If the description of the invention talks about controlling a device, it is always possible to regulate this device in the sense of the invention. Conversely, if the description of the invention mentions control of a device, control of this device in the sense of the invention is always possible.

Reference is also often made below to the running direction L of the printing material or the paper web. The running direction of the printing material or the paper web in the sense of this invention does not define a global fixed plane in space, because the printing material or the paper web undergoes several changes of direction and possibly also wraps, as the figures clearly show. However, a person skilled in the art can determine a clear spatial direction from the local running direction of the paper web locally - i.e. for each web section of the printing material or the paper web.

It can be provided that the control device is designed to control and/or regulate a motor actuating device of a cutting device with cutting knives. The motor actuating device can be designed, for example, as a drive motor or servomotor.

It can also be provided that the control device is designed to control and/or regulate the actuating device as a function of pre-stored or pre-calculated control curves. These control curves can define a local and/or temporal course for the operating state of the actuating device, i.e. the operating state or operating parameters (such as pressure, intensity, force, speed, spatial position, clock frequency) of the actuating device can be determined locally or temporally with the help these control curves can be changed.

The cutting device is designed as a rotating cutting device and the control device for controlling and/or regulating the actuating device is designed such that the cutting device can be operated with varying angular speed per revolution.

According to the invention it is provided that when a cutting knife comes into contact with a printing material or a paper web, the angular velocity (or the tangential component of the rotational speed in the running direction of the printing material or the paper web) of the cutting knife is equal to the conveying speed of the printing material or the paper web. The rotational speed is therefore adjusted per revolution of the rotating cutting device so that, at least when there is contact between the cutting knife and the paper web, both are at the same speed, so that there is no relative speed between the two at the contact point. This prevents the printing material or paper web from tearing or picking.

It can also be provided that the printing devices or groups of printing devices have a nozzle device for spraying printing ink onto a printing material or a paper web, for example in the form of an inkjet device or that this has a toner device for applying toner-based printing ink have a printing material or a paper web.

It can also be provided that printing devices or groups of printing devices or web guide elements adjacent to the printing devices are mounted displaceably perpendicular to the web plane for guiding the printing material or the paper web. This can be used in particular for the relative alignment of the printing devices or groups of printing devices or the web guiding elements to one another and/or relative to the printing material or to the paper web.

It can also be provided that printing devices or groups of printing devices or web guide elements adjacent to the printing devices for guiding the printing material or the paper web can be displaced perpendicularly to the web plane in a controlled or regulated manner by a control device in such a way that a predefined distance between the printing material or the paper web and the printing equipment is adhered to. This may be necessary in particular for printing devices that have a nozzle device.

It can also be provided that several printing devices or groups of printing devices are arranged one behind the other in the running direction of the printing material or the paper web. This can be used, for example, to print several colors one after the other.

It can also be provided that the individual printing devices of a group of printing devices are each designed to apply different printing inks. In principle, it can therefore be provided that printing devices only print the printing material or the paper web with a single printing ink. However, it can also be provided that printing devices are provided for printing different printing colors, with certain printing devices for printing different printing colors being combined into a group. These groups are characterized, for example, by a similar spatial arrangement or a common control.

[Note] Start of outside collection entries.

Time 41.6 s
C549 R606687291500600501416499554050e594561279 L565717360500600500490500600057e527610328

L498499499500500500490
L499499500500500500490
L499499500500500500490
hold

It can also be provided that at least one dryer is provided, which is arranged downstream of at least one of the printing units in the running direction of the printing material or the paper web. This makes so-called heatset production possible in particular.

It can also be provided that the dryer is structurally integrated into a printing unit. This enables a particularly compact structural or spatial design of the printing unit and dryer.

It can also be provided that the dryer is structurally or spatially integrated into a printing unit in such a way that the dryer operation does not influence the printing devices. This takes into account that the dryer can cause interference such as heat radiation, vibrations, electromagnetic fields or the like, which can influence the function of the printing devices. This configuration prevents the dryer from having a disruptive influence on the printing devices, for example through suitable spatial separation or distances, a suitable relative spatial arrangement of the dryer and printing devices to one another or through suitable shielding.

In principle, the dryer can be arranged, for example, below the printing devices. Depending on the type and design of the dryer, there could be a risk that the heat generated rises and heats up the printing devices in an undesirable manner. It can therefore be provided that the dryer is arranged spatially above the printing devices of a printing unit.

A folding apparatus can also be provided, which is arranged downstream of the printing units and which can have several folding devices arranged in a row or parallel to one another in the running direction of the printing material or the paper web. This configuration of the folding apparatus in combination with an object of the invention - and possibly its further configurations as described so far - results in a particularly favorable synergy, especially for a variable-format printing process. Through the two folding devices exist Great freedom for product design and product processing of printed products, especially for format-variable printing processes.

It can also be provided that the arrangement of the folding devices and the web guidance of the printing material or the paper web in the folding apparatus are set up in such a way that the fold lines already mentioned above each define the fold of the printing material or the paper web by one of the folding devices. In particular, it can be achieved that unprinted or overprinted areas of the printing material or the paper web are aligned precisely in such a way that they are placed on a fold of the printed products and are therefore not disturbingly noticeable in the finished printed product.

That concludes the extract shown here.